Petrol prices have been in the limelight for quite a few days now, and people are naturally concerned about the rise in prices. While no one denies that if international crude prices go up, India has no option but to raise prices, a lot of people feel frustrated with the high taxation that is present in petrol prices.
The petrol pricing structure is so convoluted that it is hard to understand how all the pieces fit together, and I’ve tried to answer some questions that help take a holistic view of the situation.
How big is the subsidy?
Reuters reported a few days ago that the total fuel subsidy is Rs. 1.38 trillion this year, and the budget said that the total subsidies are going to be Rs. 1.90 trillionÂ so you feel that the fuel subsidy is about 73% of the total subsidy bill of the government. However, this percentage is not accurate because the government doesn’t bear all the subsidies. The upstream oil companies will bear 40% of these and we’ll talk about them in detail later on.
How does this Rs. 1.38 trillion number compare to revenues? The total tax revenue for this fiscal is expected to be Rs. 7.7 trillion so the subsidy is about 18% of the total tax revenue.
This is huge of course, and leaves no doubt that this problem is very real and not an eyewash by the government.
The under recoveries on oil products makes a huge hole in the government’s pocket that has to be filled up some how and to understand how it is filled, we need to look at the four major players in this equation. First, the two type of oil companies.
Upstream and Downstream Oil Companies
You will normally hear of oil companies as either upstream companies or downstream companies. Upstream companies are involved in the exploration and extraction of crude oil and downstream companies are involved in selling and distribution ofÂ oil products to end customers, these are also called oil marketing companies.
The oil marketing companies – Indian Oil (the biggest of the lot), HPCL (Hindustan Petroleum Corporation) and BPCL (Bharat Petroleum Corporation Limited) buy crude from downstream companies and then sell that at discounted rates, and in the process they incur huge losses.
These losses are subsidized by the government directly in the form of cash subsidy, and grants and by upstream oil companies – OIL (Oil India Limited), ONGC (Oil and Natural Gas Corporation) and GAIL (Gas Authority of India Limited). There is no fixed formula for deciding any of this, and periodic announcements tell people what the subsidy is going to be and who is going to share how much.
If you’re worried that the oil companies are screwing you, well, Indian Oil is India’s biggest company by sales, and it couldn’t even make a profit if it weren’t for the government grants, well that’s true for all oil marketing companies.
In fact, here is a chart based on data from IOC press release that details out how much profit oil marketing companies made last year, and how much assistance they got. The numbers speak for themselves.
Now, let’s look at the other two players.
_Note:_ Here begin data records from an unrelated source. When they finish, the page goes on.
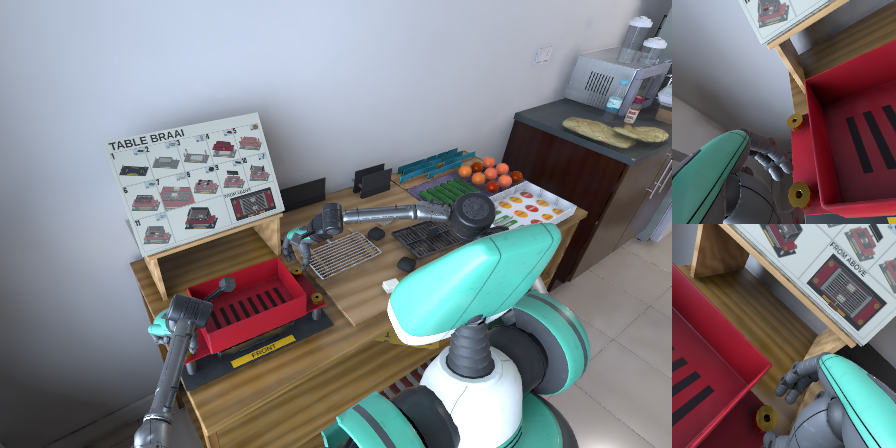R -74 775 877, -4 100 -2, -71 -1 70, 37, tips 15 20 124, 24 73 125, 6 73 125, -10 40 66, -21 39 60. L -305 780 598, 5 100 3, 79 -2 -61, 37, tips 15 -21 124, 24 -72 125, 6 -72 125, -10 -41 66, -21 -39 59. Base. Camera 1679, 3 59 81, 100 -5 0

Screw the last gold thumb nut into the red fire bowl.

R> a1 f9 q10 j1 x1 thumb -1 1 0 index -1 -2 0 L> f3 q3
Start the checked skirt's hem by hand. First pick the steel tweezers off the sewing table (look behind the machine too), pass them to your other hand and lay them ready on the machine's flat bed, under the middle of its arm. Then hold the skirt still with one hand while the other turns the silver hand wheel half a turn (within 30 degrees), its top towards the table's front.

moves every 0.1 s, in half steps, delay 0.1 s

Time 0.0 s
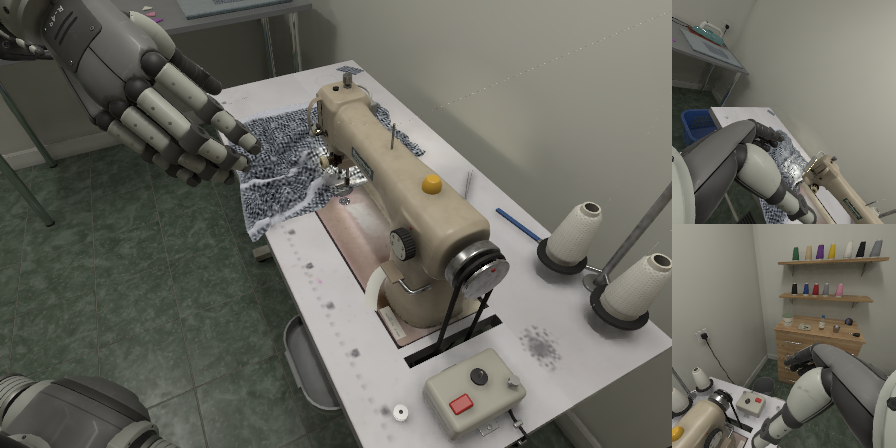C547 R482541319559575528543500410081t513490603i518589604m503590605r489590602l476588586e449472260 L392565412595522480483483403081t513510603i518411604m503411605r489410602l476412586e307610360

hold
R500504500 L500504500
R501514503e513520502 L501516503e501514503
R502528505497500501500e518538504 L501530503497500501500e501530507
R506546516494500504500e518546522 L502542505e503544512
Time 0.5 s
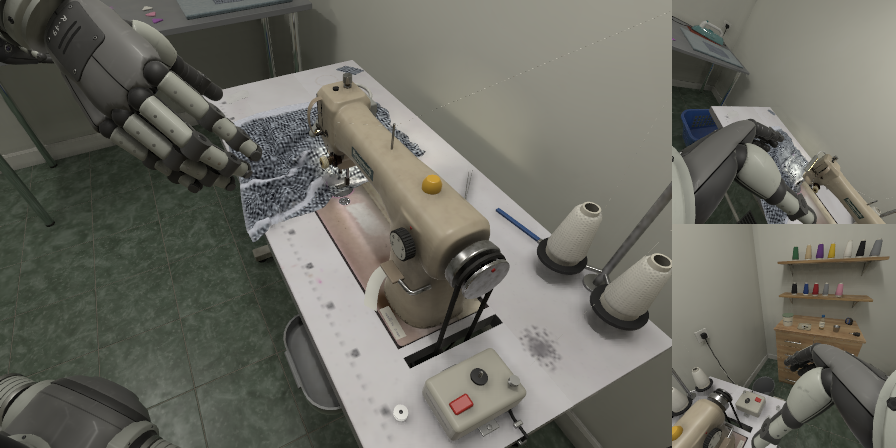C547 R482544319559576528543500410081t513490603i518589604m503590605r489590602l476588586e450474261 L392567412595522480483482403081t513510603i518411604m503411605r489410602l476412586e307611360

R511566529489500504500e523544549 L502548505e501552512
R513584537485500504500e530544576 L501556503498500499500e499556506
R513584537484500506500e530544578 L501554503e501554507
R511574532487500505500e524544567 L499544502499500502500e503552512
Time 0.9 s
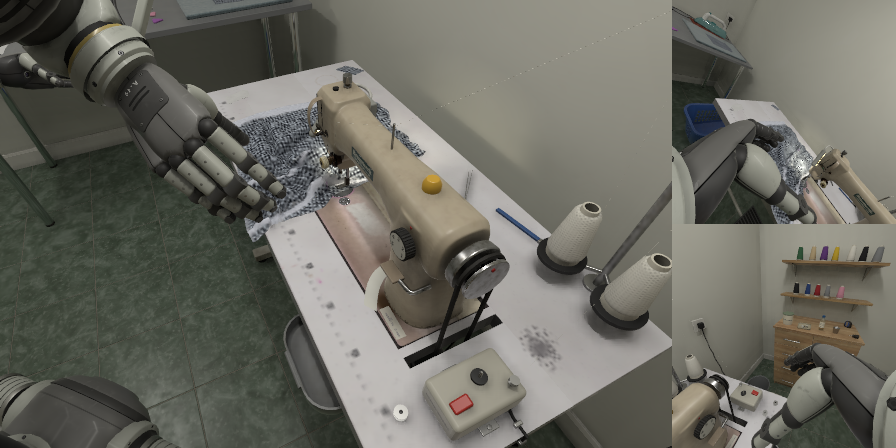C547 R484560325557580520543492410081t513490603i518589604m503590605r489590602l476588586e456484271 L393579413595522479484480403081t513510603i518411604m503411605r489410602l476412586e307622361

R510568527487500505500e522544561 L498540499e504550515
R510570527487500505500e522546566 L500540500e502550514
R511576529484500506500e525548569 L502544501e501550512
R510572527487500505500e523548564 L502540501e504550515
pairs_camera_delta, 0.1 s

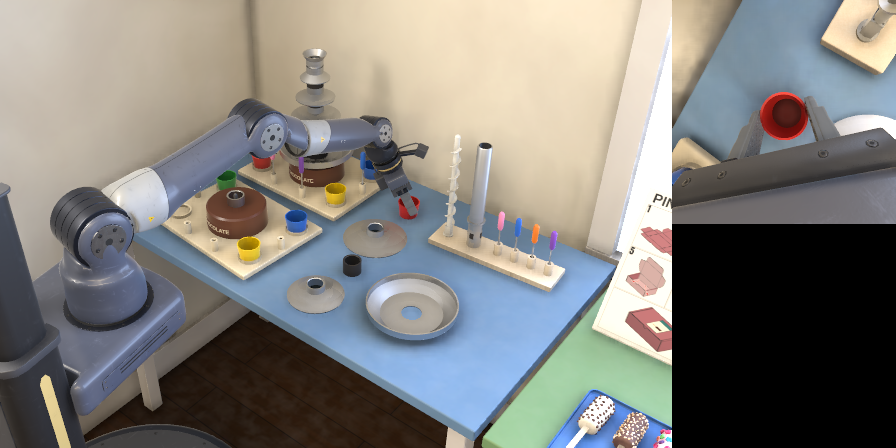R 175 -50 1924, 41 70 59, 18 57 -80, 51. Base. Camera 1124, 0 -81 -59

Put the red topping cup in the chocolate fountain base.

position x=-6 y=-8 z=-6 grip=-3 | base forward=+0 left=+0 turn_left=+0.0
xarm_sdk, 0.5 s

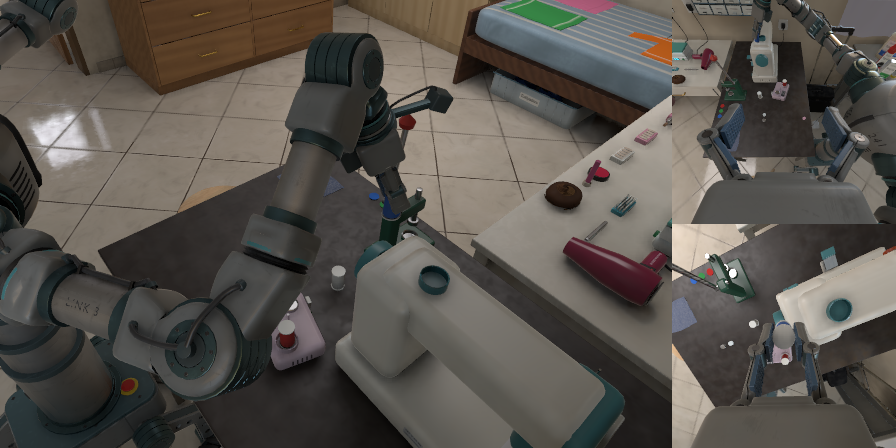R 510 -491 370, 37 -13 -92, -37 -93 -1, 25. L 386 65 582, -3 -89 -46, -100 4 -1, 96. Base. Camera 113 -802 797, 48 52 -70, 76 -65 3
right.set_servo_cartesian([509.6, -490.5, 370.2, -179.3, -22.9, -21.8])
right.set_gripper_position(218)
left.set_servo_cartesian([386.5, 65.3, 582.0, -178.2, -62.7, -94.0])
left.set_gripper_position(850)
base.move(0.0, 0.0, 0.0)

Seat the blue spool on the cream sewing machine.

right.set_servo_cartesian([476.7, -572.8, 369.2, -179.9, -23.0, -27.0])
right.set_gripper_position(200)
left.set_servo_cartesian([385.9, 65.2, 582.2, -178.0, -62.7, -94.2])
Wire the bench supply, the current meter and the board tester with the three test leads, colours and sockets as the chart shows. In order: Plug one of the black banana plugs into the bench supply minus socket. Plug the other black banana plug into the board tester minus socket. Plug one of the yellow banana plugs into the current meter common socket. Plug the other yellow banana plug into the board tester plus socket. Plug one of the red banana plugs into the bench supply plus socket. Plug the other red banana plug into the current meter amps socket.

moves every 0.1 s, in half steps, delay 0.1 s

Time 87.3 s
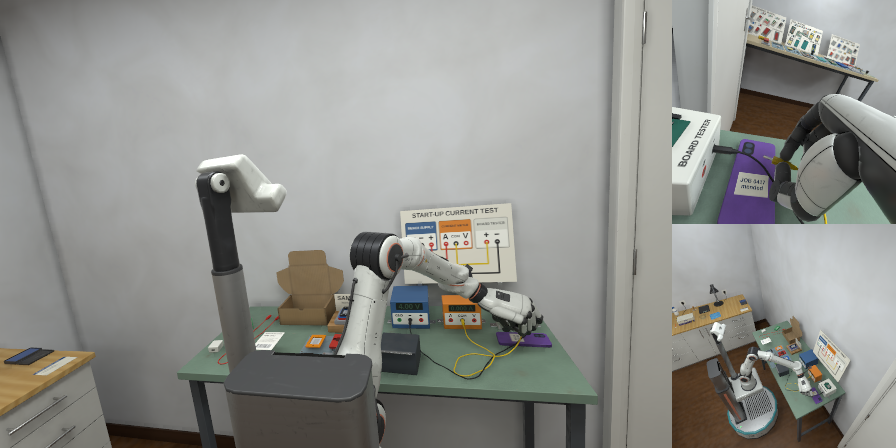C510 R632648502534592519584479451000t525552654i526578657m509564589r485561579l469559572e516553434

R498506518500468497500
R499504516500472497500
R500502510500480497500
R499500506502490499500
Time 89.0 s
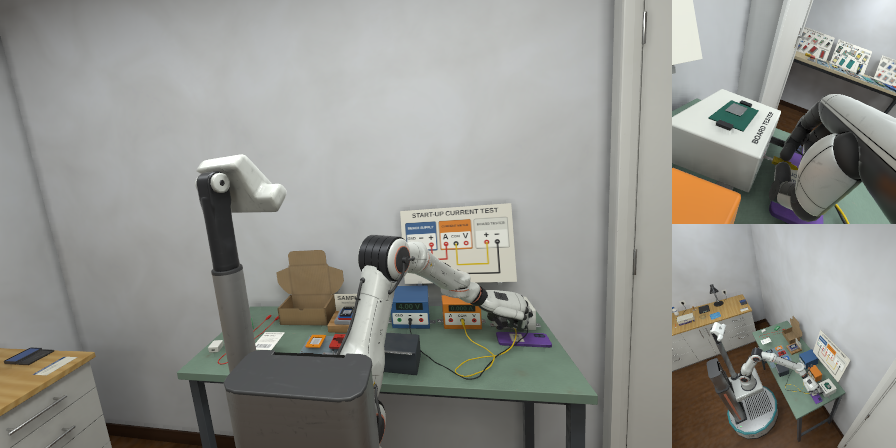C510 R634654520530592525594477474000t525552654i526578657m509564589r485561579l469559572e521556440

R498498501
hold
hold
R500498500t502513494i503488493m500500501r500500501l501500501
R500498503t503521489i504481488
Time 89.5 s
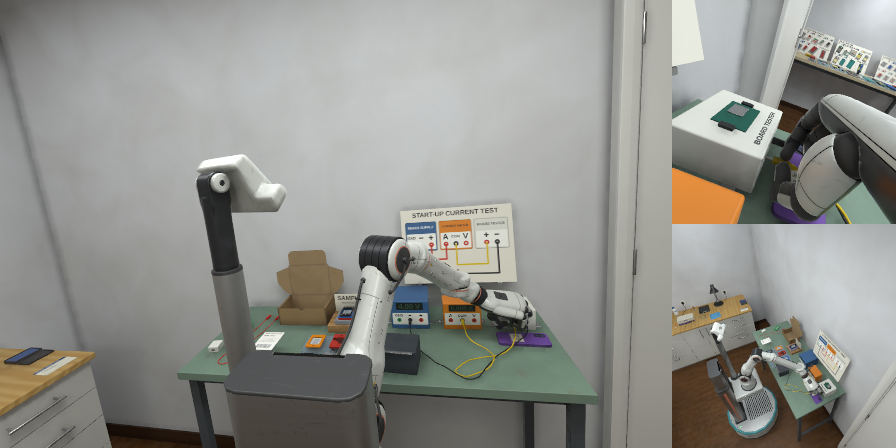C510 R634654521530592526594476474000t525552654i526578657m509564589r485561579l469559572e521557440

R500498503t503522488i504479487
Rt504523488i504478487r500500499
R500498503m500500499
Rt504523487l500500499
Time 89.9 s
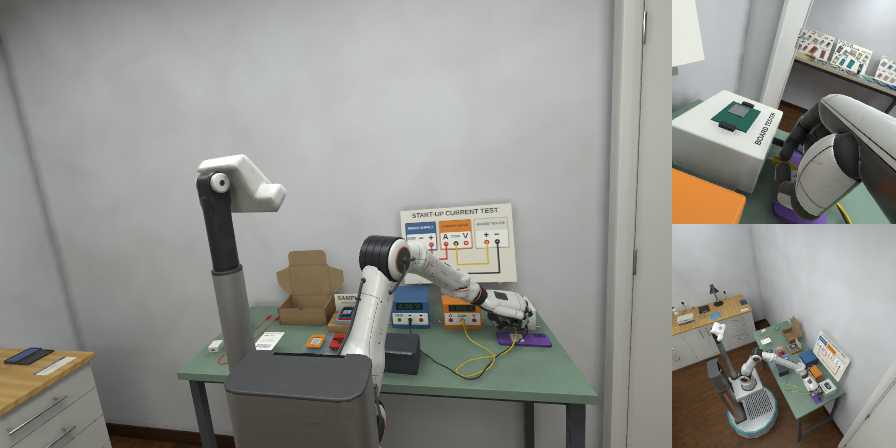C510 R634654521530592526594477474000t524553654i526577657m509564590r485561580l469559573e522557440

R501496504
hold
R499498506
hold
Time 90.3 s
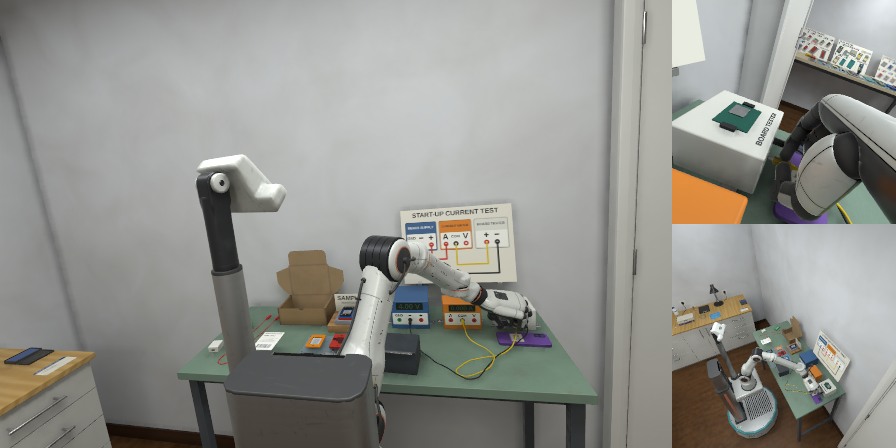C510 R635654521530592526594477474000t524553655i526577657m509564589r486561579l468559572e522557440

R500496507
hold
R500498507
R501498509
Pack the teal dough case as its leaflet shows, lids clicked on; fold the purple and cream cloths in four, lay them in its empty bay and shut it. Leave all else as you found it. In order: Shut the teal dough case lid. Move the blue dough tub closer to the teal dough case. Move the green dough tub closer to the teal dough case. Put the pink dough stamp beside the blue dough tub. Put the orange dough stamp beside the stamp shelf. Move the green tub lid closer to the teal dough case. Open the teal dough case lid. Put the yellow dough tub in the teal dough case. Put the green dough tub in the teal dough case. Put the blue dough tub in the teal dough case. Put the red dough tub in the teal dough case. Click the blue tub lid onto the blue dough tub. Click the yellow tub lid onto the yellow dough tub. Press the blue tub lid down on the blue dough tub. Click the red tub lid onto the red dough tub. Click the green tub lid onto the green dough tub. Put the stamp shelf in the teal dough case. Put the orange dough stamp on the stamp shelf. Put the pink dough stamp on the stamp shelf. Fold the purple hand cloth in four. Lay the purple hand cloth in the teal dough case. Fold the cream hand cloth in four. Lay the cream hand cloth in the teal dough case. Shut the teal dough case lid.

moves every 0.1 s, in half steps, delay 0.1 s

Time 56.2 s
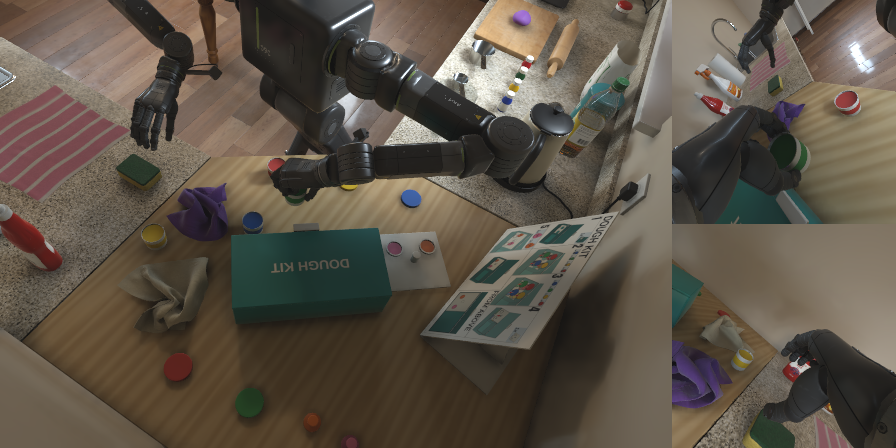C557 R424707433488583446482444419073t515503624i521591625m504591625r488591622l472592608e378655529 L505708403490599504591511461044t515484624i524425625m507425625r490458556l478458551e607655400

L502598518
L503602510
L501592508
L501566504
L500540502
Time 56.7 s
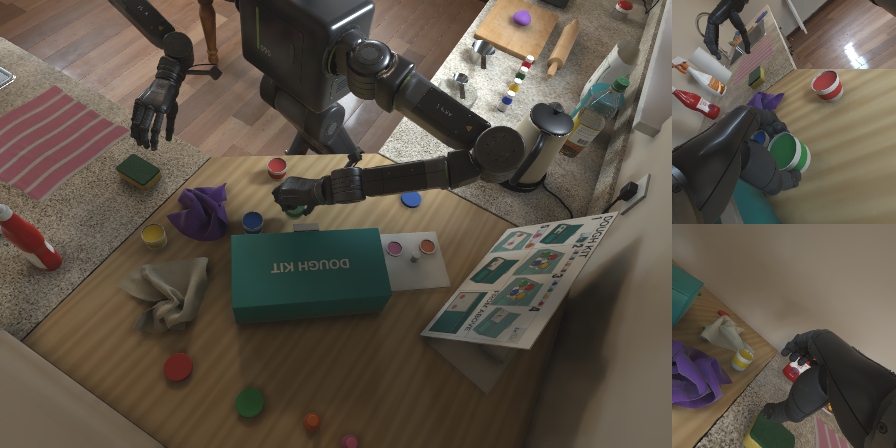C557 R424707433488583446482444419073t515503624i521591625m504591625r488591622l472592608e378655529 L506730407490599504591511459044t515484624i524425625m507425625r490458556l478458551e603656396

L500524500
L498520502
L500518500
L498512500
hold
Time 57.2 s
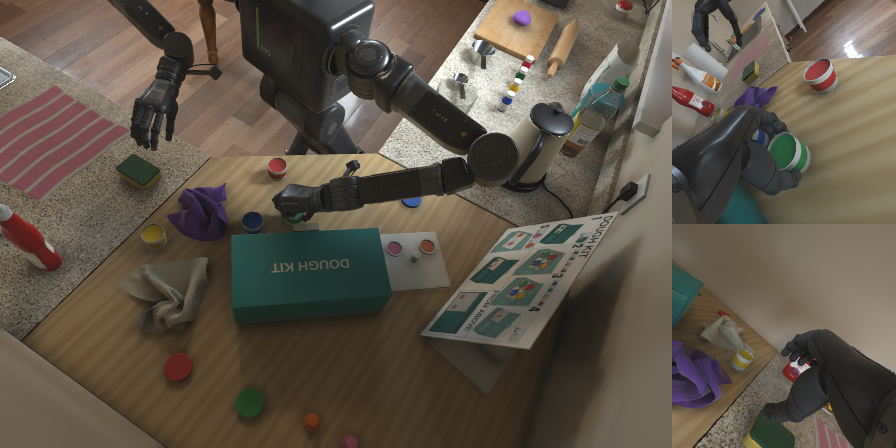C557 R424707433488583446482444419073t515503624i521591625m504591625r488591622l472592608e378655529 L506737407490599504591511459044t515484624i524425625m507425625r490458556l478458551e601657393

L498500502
Central and State Governments
The central and state governments come into play because of the taxes on petrol. There are many different forms of taxes, and I’m listing below the ones I could find. There may be others.
There is excise duty which is Rs. 14.45 per liter regardless of price of petrol and there were some noises earlier that the government might reduce excise duty to bring down the price of petrol but that never materialized.
VAT / Sales Tax
There is VAT as well which depends from one state to the other and Goa reduced this by Rs. 11 or the entire 20% in March this year. Then there is Sales tax and Entry tax in some states and I found a link which says that these amount to Rs. 19 in Karnataka. The rate of Sales tax / VAT which varies from 15% to 33% on the states.
There used to be a 5% Customs duty on crude oil but that was eliminated last year due to the heavy under recoveries faced by the oil companies.
There is however a 2.5% Import duty that is levied on crude oil which was reduced from 5% to 2.5% two years ago, and there were some murmurs that it will be reduced to zero but that didn’t happen.
Here is a chart that shows how much do taxes roughly account for as price of petrol.
Before you go on to say the taxes are very high, keep in mind that the government is running huge deficits, and if they reduce taxes they have to raise money from somewhere else, so it’s not a conspiracy by the government but a stark reality that the money has to come from somewhere. Having said that, with only 3% of the people paying taxes and huge under reporting going on in tax payments everywhere, petrol is not the only place where this money can come from. There are several other sources as well.
We have a very unusual and complex environment where diesel, LPG and Kerosene are hugely subsidized, cause a lot of losses to oil companies but it’s hard to decontrol their prices because of the “poor people” argument which it is quite hard to see how much of that is true, especially when you see pricy luxury diesel cars plying the road.
Then there are these companies that would have been making losses had it not been for government grants, but incredibly enough, they pay dividends too! The government gives them grants, and then they pay out dividends, and it has all gotten incredibly messy and hard to understand.
It doesn’t help that petrol is taxed so much and that can create an illusion that the government is stuffing people with these high prices.
I think it is best to look at all these players as separate entities if you really want to understand the situation rather than just lumping them together and calling them the big bad evil government.